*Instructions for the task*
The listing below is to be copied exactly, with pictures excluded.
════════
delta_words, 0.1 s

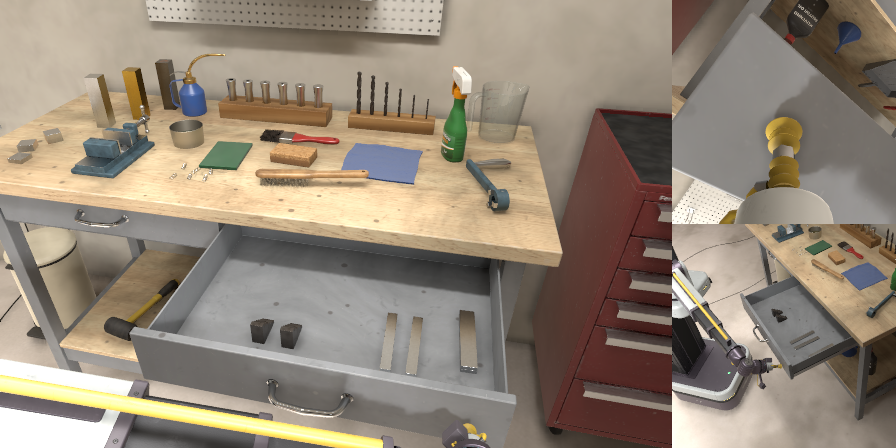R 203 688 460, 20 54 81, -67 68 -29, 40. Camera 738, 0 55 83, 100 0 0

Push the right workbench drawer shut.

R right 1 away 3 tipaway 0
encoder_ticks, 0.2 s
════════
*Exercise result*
delta_words, 0.1 s

R 203 688 460, 20 54 81, -67 68 -29, 40. Camera 738, 0 55 83, 100 0 0

Push the right workbench drawer shut.

R right 1 away 3 tipaway 0
encoder_ticks, 0.2 s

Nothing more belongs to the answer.